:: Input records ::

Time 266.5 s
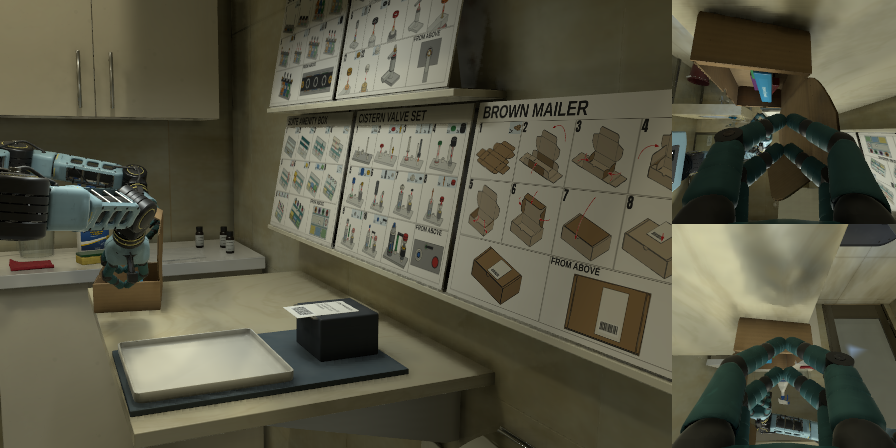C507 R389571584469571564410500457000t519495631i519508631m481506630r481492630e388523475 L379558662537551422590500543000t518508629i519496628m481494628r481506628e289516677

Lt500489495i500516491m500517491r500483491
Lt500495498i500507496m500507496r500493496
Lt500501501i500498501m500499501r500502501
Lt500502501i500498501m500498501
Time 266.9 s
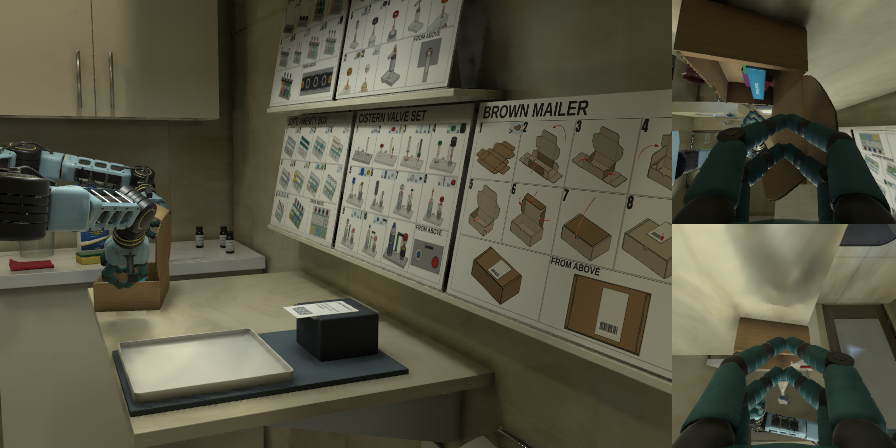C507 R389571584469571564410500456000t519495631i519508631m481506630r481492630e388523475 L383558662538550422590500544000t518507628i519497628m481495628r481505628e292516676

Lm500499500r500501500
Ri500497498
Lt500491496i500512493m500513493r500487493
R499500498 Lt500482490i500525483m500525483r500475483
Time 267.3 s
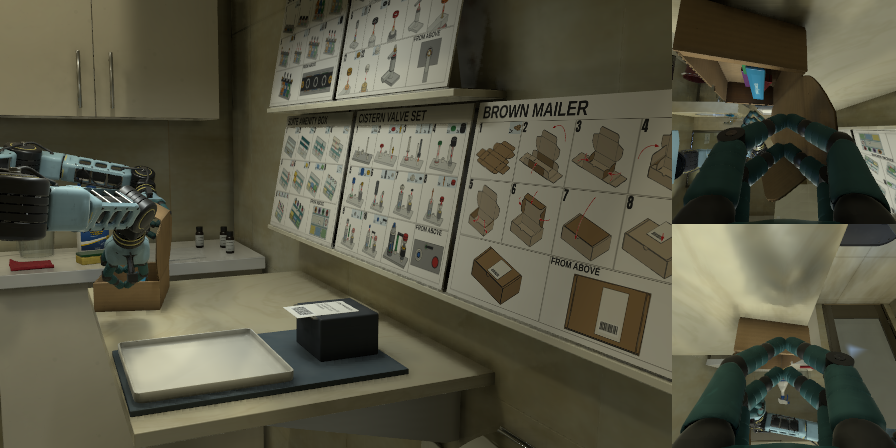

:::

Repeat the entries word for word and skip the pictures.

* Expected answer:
Time 266.5 s
C507 R389571584469571564410500457000t519495631i519508631m481506630r481492630e388523475 L379558662537551422590500543000t518508629i519496628m481494628r481506628e289516677

Lt500489495i500516491m500517491r500483491
Lt500495498i500507496m500507496r500493496
Lt500501501i500498501m500499501r500502501
Lt500502501i500498501m500498501
Time 266.9 s
C507 R389571584469571564410500456000t519495631i519508631m481506630r481492630e388523475 L383558662538550422590500544000t518507628i519497628m481495628r481505628e292516676

Lm500499500r500501500
Ri500497498
Lt500491496i500512493m500513493r500487493
R499500498 Lt500482490i500525483m500525483r500475483
Time 267.3 s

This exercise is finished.